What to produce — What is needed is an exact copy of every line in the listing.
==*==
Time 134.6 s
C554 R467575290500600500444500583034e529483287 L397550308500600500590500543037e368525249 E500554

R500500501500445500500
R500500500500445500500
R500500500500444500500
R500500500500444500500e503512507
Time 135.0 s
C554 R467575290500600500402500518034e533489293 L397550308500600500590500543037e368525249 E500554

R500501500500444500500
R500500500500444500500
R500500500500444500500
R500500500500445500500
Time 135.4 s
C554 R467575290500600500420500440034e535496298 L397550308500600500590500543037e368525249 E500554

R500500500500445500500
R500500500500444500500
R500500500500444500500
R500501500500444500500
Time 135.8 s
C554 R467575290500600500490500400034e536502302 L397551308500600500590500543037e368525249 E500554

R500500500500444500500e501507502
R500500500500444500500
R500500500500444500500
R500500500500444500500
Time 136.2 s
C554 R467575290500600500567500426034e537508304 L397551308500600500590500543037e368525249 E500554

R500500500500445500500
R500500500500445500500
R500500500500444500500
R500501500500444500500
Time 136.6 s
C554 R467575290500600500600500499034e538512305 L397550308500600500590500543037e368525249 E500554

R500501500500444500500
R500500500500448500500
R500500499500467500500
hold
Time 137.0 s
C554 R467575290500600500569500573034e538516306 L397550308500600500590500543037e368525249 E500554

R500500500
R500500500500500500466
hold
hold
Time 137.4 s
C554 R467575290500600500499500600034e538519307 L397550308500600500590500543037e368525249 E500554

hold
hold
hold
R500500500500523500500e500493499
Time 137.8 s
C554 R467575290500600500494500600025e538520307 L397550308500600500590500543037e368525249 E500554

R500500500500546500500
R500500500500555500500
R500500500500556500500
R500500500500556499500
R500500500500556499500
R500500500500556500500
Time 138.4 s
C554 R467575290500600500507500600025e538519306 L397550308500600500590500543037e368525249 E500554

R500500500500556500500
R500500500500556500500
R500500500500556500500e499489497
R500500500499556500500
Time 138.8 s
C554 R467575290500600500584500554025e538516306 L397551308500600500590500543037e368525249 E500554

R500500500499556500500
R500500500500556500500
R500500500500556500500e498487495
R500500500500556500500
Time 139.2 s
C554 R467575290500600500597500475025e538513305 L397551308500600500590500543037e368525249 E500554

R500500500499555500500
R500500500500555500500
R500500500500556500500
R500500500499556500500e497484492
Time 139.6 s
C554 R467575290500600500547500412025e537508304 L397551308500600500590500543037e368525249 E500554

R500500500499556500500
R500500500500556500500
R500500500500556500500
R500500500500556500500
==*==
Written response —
Time 134.6 s
C554 R467575290500600500444500583034e529483287 L397550308500600500590500543037e368525249 E500554

R500500501500445500500
R500500500500445500500
R500500500500444500500
R500500500500444500500e503512507
Time 135.0 s
C554 R467575290500600500402500518034e533489293 L397550308500600500590500543037e368525249 E500554

R500501500500444500500
R500500500500444500500
R500500500500444500500
R500500500500445500500
Time 135.4 s
C554 R467575290500600500420500440034e535496298 L397550308500600500590500543037e368525249 E500554

R500500500500445500500
R500500500500444500500
R500500500500444500500
R500501500500444500500
Time 135.8 s
C554 R467575290500600500490500400034e536502302 L397551308500600500590500543037e368525249 E500554

R500500500500444500500e501507502
R500500500500444500500
R500500500500444500500
R500500500500444500500
Time 136.2 s
C554 R467575290500600500567500426034e537508304 L397551308500600500590500543037e368525249 E500554

R500500500500445500500
R500500500500445500500
R500500500500444500500
R500501500500444500500
Time 136.6 s
C554 R467575290500600500600500499034e538512305 L397550308500600500590500543037e368525249 E500554

R500501500500444500500
R500500500500448500500
R500500499500467500500
hold
Time 137.0 s
C554 R467575290500600500569500573034e538516306 L397550308500600500590500543037e368525249 E500554

R500500500
R500500500500500500466
hold
hold
Time 137.4 s
C554 R467575290500600500499500600034e538519307 L397550308500600500590500543037e368525249 E500554

hold
hold
hold
R500500500500523500500e500493499
Time 137.8 s
C554 R467575290500600500494500600025e538520307 L397550308500600500590500543037e368525249 E500554

R500500500500546500500
R500500500500555500500
R500500500500556500500
R500500500500556499500
R500500500500556499500
R500500500500556500500
Time 138.4 s
C554 R467575290500600500507500600025e538519306 L397550308500600500590500543037e368525249 E500554

R500500500500556500500
R500500500500556500500
R500500500500556500500e499489497
R500500500499556500500
Time 138.8 s
C554 R467575290500600500584500554025e538516306 L397551308500600500590500543037e368525249 E500554

R500500500499556500500
R500500500500556500500
R500500500500556500500e498487495
R500500500500556500500
Time 139.2 s
C554 R467575290500600500597500475025e538513305 L397551308500600500590500543037e368525249 E500554

R500500500499555500500
R500500500500555500500
R500500500500556500500
R500500500499556500500e497484492
Time 139.6 s
C554 R467575290500600500547500412025e537508304 L397551308500600500590500543037e368525249 E500554

R500500500499556500500
R500500500500556500500
R500500500500556500500
R500500500500556500500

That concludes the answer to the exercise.